Overall, there is a mixture of positive and negative regulation of virus infection by NHEJ machinery with no specific pattern related to viruses of certain genome structures or life cycles. Mechanistically, when positively regulating virus replication, NHEJ components are used to assist in genome circularization, concatemerization, or integration in a broad variety of life cycles. In many cases, however, the precise molecular functions of NHEJ components in this context remain largely unexplored. In addition to direct manipulation of viral genome structure, NHEJ may also influence replication, transcription or packaging into newly formed capsids.
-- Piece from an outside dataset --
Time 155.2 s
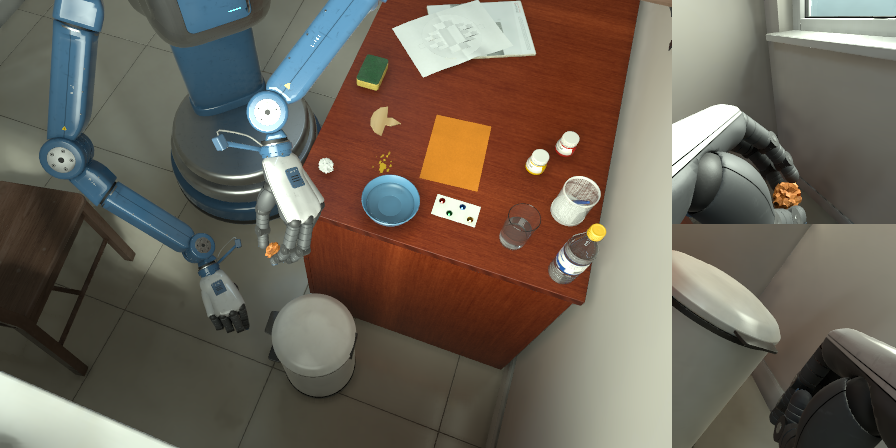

There are parallels with the other major double-stranded break repair pathway, homologous recombination. Cross-talk exists between HR and innate immune signalling. The PIKK ATM and the PARylation enzyme PARP-1 contribute to NF-κB activation in response to DNA damage by shuttling out of the nucleus and forming a complex with IKKκ/NEMO [98]. On the other hand, the DNA PRR cGAS negatively regulates HR via interaction with PARP-1 [99]. Both NHEJ and HR pathways can therefore carry out DNA repair processes and activation of stress responses and innate immune signalling, all of which have multiple potential consequences for virus infection.

Investigating the exact interactions between viruses and their host has become increasingly important with the introduction of viral vectors as delivery vehicles for gene therapy, or as vaccines. The choice of a specific vector which guarantees the best outcome for a patient or induces the most beneficial immune response in vaccine applications requires a deep understanding of the constituent components that are involved in the viral life cycle and are conducive to the desired outcome. Therefore, it is important to understand the mechanisms involved in guaranteeing integrity of the host cell, targeted insertion and productive expression systems. An example would be the above discussed AAV vector, which has been used to express FIX blood coagulation factor skeletal muscle of haemophilia patients [100]. As mentioned above, DNA-PK has a positive impact on the viral life cycle and viral fitness is reduced if inhibited in MO59 and 293 cells [69]. In the case of AAV this knowledge is key because it will influence the choice of helper system. A virus that downregulates DNA-PK activity or certain components of DNA-PK, such as HSV-1, would not present an ideal choice. Indeed, more such mechanistic information is required to understand precisely how NHEJ components regulate multiple aspects of the life cycles of viruses.